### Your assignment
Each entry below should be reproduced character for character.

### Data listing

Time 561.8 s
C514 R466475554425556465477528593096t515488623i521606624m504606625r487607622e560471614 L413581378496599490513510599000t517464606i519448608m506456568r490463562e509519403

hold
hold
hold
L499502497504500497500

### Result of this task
Time 561.8 s
C514 R466475554425556465477528593096t515488623i521606624m504606625r487607622e560471614 L413581378496599490513510599000t517464606i519448608m506456568r490463562e509519403

hold
hold
hold
L499502497504500497500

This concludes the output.